Im juristischen Sinn sind
Zeugen
Personen, die tatsächliche Vorgänge wahrgenommen haben (im Gegensatz zu Sachverständigen) und darüber in einem Prozess aussagen. Außerdem müssen sie bei bestimmten Rechtsakten zur Kontrolle etwa als
Urkundszeuge
hinzugezogen werden. In einem Prozess muss gegebenenfalls jeder seiner
Zeugnispflicht
zur Aussage nachkommen, es sei denn ihm steht ein
Zeugnisverweigerungsrecht
zu, wie beispielsweise Geistlichen, Anwälten oder Journalisten. Über den juristischen Zusammenhang hinaus kommt der Zeuge auch in dem Begriff
Zeitzeuge
vor, der eine Person bezeichnet, die bestimmte Vorgänge miterlebt hat und davon berichten kann.

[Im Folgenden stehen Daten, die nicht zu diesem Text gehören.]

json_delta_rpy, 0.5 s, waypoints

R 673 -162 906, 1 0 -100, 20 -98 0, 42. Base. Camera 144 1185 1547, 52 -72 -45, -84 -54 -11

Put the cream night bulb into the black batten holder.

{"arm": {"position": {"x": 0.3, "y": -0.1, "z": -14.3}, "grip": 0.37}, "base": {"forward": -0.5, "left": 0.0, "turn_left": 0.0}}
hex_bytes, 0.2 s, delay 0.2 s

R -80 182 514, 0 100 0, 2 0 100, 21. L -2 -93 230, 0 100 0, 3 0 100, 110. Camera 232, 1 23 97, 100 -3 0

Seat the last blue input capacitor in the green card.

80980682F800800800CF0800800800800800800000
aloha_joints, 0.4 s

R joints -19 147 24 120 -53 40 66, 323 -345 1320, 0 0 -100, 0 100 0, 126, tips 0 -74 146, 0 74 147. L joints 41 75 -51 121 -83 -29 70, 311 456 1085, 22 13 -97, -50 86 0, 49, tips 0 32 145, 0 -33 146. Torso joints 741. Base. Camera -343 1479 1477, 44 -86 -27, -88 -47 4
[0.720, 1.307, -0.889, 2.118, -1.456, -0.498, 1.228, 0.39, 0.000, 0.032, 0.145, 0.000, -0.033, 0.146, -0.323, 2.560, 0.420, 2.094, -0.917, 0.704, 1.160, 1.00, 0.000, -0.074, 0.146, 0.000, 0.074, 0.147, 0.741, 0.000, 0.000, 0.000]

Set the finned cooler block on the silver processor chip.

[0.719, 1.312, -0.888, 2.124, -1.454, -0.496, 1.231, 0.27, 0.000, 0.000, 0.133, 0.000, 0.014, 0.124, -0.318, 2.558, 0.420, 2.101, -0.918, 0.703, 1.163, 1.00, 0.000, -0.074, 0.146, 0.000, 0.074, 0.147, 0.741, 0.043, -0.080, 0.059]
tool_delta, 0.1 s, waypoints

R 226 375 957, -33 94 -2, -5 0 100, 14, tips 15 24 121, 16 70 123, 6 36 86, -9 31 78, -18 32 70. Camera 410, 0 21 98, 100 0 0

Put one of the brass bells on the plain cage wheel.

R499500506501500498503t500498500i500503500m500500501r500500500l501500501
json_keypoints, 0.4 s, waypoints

Dieselbe sprachliche Wurzel wie Zeuge hat auch das
Zeugnis,
das im 13. Jahrhundert in einer Erweiterungsform zu
(ge)ziuge
als
(ge)ziugnusse
auftaucht. Darunter versteht man wiederum juristisch die Aussage eines Zeugen, darüber hinaus aber auch jede Art der Bescheinigung einer Tatsache oder einer Leistung einschließlich ihrer Bewertung.